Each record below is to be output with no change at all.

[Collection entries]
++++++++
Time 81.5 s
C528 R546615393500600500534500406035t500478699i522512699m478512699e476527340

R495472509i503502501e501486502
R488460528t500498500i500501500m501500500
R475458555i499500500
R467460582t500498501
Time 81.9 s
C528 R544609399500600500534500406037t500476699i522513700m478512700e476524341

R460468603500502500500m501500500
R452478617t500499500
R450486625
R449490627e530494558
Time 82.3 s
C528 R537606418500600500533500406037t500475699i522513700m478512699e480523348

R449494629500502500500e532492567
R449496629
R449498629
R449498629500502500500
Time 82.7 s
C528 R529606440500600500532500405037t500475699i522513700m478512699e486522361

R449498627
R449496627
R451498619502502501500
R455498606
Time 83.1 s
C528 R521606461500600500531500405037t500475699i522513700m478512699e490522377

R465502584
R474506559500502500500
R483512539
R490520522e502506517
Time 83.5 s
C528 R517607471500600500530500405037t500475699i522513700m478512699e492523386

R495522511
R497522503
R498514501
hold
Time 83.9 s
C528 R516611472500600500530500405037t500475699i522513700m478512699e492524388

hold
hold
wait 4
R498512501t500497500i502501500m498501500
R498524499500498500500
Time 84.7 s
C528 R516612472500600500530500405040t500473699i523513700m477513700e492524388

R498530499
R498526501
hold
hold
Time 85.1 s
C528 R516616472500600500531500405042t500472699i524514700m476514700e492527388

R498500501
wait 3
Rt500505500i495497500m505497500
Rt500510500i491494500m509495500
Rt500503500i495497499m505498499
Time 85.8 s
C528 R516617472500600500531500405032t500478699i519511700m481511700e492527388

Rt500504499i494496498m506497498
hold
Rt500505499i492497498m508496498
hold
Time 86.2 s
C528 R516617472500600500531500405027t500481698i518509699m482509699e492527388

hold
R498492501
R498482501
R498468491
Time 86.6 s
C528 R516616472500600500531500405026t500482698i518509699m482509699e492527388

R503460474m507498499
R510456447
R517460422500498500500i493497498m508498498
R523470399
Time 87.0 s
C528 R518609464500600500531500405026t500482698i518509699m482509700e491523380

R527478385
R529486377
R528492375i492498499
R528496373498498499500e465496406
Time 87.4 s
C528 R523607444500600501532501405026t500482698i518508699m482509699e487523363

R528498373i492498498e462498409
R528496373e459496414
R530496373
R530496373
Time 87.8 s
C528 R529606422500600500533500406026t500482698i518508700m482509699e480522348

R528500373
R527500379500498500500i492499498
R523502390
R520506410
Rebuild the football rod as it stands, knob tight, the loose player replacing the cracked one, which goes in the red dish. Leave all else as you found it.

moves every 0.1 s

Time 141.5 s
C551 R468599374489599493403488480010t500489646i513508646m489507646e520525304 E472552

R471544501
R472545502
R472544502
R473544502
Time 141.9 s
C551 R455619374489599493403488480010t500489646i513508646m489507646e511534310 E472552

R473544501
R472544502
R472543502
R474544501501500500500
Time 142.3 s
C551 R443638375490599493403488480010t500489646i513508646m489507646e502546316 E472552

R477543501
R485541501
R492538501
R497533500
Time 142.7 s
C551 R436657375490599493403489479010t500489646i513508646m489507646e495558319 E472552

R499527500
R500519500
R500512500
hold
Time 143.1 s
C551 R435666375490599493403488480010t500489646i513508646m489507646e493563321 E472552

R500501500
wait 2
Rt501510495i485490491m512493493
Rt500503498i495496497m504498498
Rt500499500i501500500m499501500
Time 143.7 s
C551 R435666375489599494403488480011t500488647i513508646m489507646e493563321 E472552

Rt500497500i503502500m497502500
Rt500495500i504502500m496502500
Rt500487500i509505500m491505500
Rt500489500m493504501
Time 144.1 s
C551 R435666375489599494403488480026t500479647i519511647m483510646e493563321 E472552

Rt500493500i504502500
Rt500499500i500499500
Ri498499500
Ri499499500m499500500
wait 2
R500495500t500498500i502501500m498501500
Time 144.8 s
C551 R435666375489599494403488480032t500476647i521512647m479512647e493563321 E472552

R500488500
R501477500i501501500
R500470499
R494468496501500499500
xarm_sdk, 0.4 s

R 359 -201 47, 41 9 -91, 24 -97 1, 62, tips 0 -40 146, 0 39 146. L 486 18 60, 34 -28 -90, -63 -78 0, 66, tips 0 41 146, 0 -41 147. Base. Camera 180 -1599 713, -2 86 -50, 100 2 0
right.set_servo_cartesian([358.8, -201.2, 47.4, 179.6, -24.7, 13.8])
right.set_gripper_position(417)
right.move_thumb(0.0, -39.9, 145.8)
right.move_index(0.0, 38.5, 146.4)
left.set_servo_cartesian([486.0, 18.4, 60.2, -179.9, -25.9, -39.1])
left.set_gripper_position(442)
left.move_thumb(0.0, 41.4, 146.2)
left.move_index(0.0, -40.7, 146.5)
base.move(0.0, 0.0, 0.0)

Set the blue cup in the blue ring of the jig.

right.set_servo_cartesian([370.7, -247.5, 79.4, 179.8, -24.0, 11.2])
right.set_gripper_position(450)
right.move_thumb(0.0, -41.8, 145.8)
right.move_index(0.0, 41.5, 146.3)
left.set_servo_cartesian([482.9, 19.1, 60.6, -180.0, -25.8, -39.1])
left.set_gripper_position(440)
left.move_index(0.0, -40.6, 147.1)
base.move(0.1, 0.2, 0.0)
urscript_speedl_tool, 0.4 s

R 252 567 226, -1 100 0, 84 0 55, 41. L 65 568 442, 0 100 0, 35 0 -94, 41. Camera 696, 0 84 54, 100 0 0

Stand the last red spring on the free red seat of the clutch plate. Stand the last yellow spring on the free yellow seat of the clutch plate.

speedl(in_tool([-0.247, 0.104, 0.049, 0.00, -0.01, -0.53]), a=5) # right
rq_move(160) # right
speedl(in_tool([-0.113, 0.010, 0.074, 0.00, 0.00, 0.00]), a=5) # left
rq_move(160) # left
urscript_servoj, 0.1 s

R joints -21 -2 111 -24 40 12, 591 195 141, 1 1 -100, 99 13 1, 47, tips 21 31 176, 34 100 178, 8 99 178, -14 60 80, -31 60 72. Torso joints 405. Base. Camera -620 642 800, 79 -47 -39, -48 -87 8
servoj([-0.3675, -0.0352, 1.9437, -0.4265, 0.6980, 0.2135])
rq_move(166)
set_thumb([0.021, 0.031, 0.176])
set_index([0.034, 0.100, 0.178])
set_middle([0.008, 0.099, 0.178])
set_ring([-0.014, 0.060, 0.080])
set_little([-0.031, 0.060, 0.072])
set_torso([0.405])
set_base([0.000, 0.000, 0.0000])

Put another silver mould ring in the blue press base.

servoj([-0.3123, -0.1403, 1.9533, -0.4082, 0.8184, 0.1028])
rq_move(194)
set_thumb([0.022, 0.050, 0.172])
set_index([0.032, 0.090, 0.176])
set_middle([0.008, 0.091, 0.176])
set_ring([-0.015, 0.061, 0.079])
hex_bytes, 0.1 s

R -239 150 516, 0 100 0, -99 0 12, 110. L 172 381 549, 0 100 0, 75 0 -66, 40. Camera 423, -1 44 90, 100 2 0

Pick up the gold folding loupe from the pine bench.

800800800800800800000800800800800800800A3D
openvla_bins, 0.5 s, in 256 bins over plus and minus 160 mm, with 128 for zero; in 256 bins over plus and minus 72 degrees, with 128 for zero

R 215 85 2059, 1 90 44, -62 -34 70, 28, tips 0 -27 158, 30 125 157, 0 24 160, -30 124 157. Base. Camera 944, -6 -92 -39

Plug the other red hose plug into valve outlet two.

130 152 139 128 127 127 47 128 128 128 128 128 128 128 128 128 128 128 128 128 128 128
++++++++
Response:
Time 81.5 s
C528 R546615393500600500534500406035t500478699i522512699m478512699e476527340

R495472509i503502501e501486502
R488460528t500498500i500501500m501500500
R475458555i499500500
R467460582t500498501
Time 81.9 s
C528 R544609399500600500534500406037t500476699i522513700m478512700e476524341

R460468603500502500500m501500500
R452478617t500499500
R450486625
R449490627e530494558
Time 82.3 s
C528 R537606418500600500533500406037t500475699i522513700m478512699e480523348

R449494629500502500500e532492567
R449496629
R449498629
R449498629500502500500
Time 82.7 s
C528 R529606440500600500532500405037t500475699i522513700m478512699e486522361

R449498627
R449496627
R451498619502502501500
R455498606
Time 83.1 s
C528 R521606461500600500531500405037t500475699i522513700m478512699e490522377

R465502584
R474506559500502500500
R483512539
R490520522e502506517
Time 83.5 s
C528 R517607471500600500530500405037t500475699i522513700m478512699e492523386

R495522511
R497522503
R498514501
hold
Time 83.9 s
C528 R516611472500600500530500405037t500475699i522513700m478512699e492524388

hold
hold
wait 4
R498512501t500497500i502501500m498501500
R498524499500498500500
Time 84.7 s
C528 R516612472500600500530500405040t500473699i523513700m477513700e492524388

R498530499
R498526501
hold
hold
Time 85.1 s
C528 R516616472500600500531500405042t500472699i524514700m476514700e492527388

R498500501
wait 3
Rt500505500i495497500m505497500
Rt500510500i491494500m509495500
Rt500503500i495497499m505498499
Time 85.8 s
C528 R516617472500600500531500405032t500478699i519511700m481511700e492527388

Rt500504499i494496498m506497498
hold
Rt500505499i492497498m508496498
hold
Time 86.2 s
C528 R516617472500600500531500405027t500481698i518509699m482509699e492527388

hold
R498492501
R498482501
R498468491
Time 86.6 s
C528 R516616472500600500531500405026t500482698i518509699m482509699e492527388

R503460474m507498499
R510456447
R517460422500498500500i493497498m508498498
R523470399
Time 87.0 s
C528 R518609464500600500531500405026t500482698i518509699m482509700e491523380

R527478385
R529486377
R528492375i492498499
R528496373498498499500e465496406
Time 87.4 s
C528 R523607444500600501532501405026t500482698i518508699m482509699e487523363

R528498373i492498498e462498409
R528496373e459496414
R530496373
R530496373
Time 87.8 s
C528 R529606422500600500533500406026t500482698i518508700m482509699e480522348

R528500373
R527500379500498500500i492499498
R523502390
R520506410
Rebuild the football rod as it stands, knob tight, the loose player replacing the cracked one, which goes in the red dish. Leave all else as you found it.

moves every 0.1 s

Time 141.5 s
C551 R468599374489599493403488480010t500489646i513508646m489507646e520525304 E472552

R471544501
R472545502
R472544502
R473544502
Time 141.9 s
C551 R455619374489599493403488480010t500489646i513508646m489507646e511534310 E472552

R473544501
R472544502
R472543502
R474544501501500500500
Time 142.3 s
C551 R443638375490599493403488480010t500489646i513508646m489507646e502546316 E472552

R477543501
R485541501
R492538501
R497533500
Time 142.7 s
C551 R436657375490599493403489479010t500489646i513508646m489507646e495558319 E472552

R499527500
R500519500
R500512500
hold
Time 143.1 s
C551 R435666375490599493403488480010t500489646i513508646m489507646e493563321 E472552

R500501500
wait 2
Rt501510495i485490491m512493493
Rt500503498i495496497m504498498
Rt500499500i501500500m499501500
Time 143.7 s
C551 R435666375489599494403488480011t500488647i513508646m489507646e493563321 E472552

Rt500497500i503502500m497502500
Rt500495500i504502500m496502500
Rt500487500i509505500m491505500
Rt500489500m493504501
Time 144.1 s
C551 R435666375489599494403488480026t500479647i519511647m483510646e493563321 E472552

Rt500493500i504502500
Rt500499500i500499500
Ri498499500
Ri499499500m499500500
wait 2
R500495500t500498500i502501500m498501500
Time 144.8 s
C551 R435666375489599494403488480032t500476647i521512647m479512647e493563321 E472552

R500488500
R501477500i501501500
R500470499
R494468496501500499500
xarm_sdk, 0.4 s

R 359 -201 47, 41 9 -91, 24 -97 1, 62, tips 0 -40 146, 0 39 146. L 486 18 60, 34 -28 -90, -63 -78 0, 66, tips 0 41 146, 0 -41 147. Base. Camera 180 -1599 713, -2 86 -50, 100 2 0
right.set_servo_cartesian([358.8, -201.2, 47.4, 179.6, -24.7, 13.8])
right.set_gripper_position(417)
right.move_thumb(0.0, -39.9, 145.8)
right.move_index(0.0, 38.5, 146.4)
left.set_servo_cartesian([486.0, 18.4, 60.2, -179.9, -25.9, -39.1])
left.set_gripper_position(442)
left.move_thumb(0.0, 41.4, 146.2)
left.move_index(0.0, -40.7, 146.5)
base.move(0.0, 0.0, 0.0)

Set the blue cup in the blue ring of the jig.

right.set_servo_cartesian([370.7, -247.5, 79.4, 179.8, -24.0, 11.2])
right.set_gripper_position(450)
right.move_thumb(0.0, -41.8, 145.8)
right.move_index(0.0, 41.5, 146.3)
left.set_servo_cartesian([482.9, 19.1, 60.6, -180.0, -25.8, -39.1])
left.set_gripper_position(440)
left.move_index(0.0, -40.6, 147.1)
base.move(0.1, 0.2, 0.0)
urscript_speedl_tool, 0.4 s

R 252 567 226, -1 100 0, 84 0 55, 41. L 65 568 442, 0 100 0, 35 0 -94, 41. Camera 696, 0 84 54, 100 0 0

Stand the last red spring on the free red seat of the clutch plate. Stand the last yellow spring on the free yellow seat of the clutch plate.

speedl(in_tool([-0.247, 0.104, 0.049, 0.00, -0.01, -0.53]), a=5) # right
rq_move(160) # right
speedl(in_tool([-0.113, 0.010, 0.074, 0.00, 0.00, 0.00]), a=5) # left
rq_move(160) # left
urscript_servoj, 0.1 s

R joints -21 -2 111 -24 40 12, 591 195 141, 1 1 -100, 99 13 1, 47, tips 21 31 176, 34 100 178, 8 99 178, -14 60 80, -31 60 72. Torso joints 405. Base. Camera -620 642 800, 79 -47 -39, -48 -87 8
servoj([-0.3675, -0.0352, 1.9437, -0.4265, 0.6980, 0.2135])
rq_move(166)
set_thumb([0.021, 0.031, 0.176])
set_index([0.034, 0.100, 0.178])
set_middle([0.008, 0.099, 0.178])
set_ring([-0.014, 0.060, 0.080])
set_little([-0.031, 0.060, 0.072])
set_torso([0.405])
set_base([0.000, 0.000, 0.0000])

Put another silver mould ring in the blue press base.

servoj([-0.3123, -0.1403, 1.9533, -0.4082, 0.8184, 0.1028])
rq_move(194)
set_thumb([0.022, 0.050, 0.172])
set_index([0.032, 0.090, 0.176])
set_middle([0.008, 0.091, 0.176])
set_ring([-0.015, 0.061, 0.079])
hex_bytes, 0.1 s

R -239 150 516, 0 100 0, -99 0 12, 110. L 172 381 549, 0 100 0, 75 0 -66, 40. Camera 423, -1 44 90, 100 2 0

Pick up the gold folding loupe from the pine bench.

800800800800800800000800800800800800800A3D
openvla_bins, 0.5 s, in 256 bins over plus and minus 160 mm, with 128 for zero; in 256 bins over plus and minus 72 degrees, with 128 for zero

R 215 85 2059, 1 90 44, -62 -34 70, 28, tips 0 -27 158, 30 125 157, 0 24 160, -30 124 157. Base. Camera 944, -6 -92 -39

Plug the other red hose plug into valve outlet two.

130 152 139 128 127 127 47 128 128 128 128 128 128 128 128 128 128 128 128 128 128 128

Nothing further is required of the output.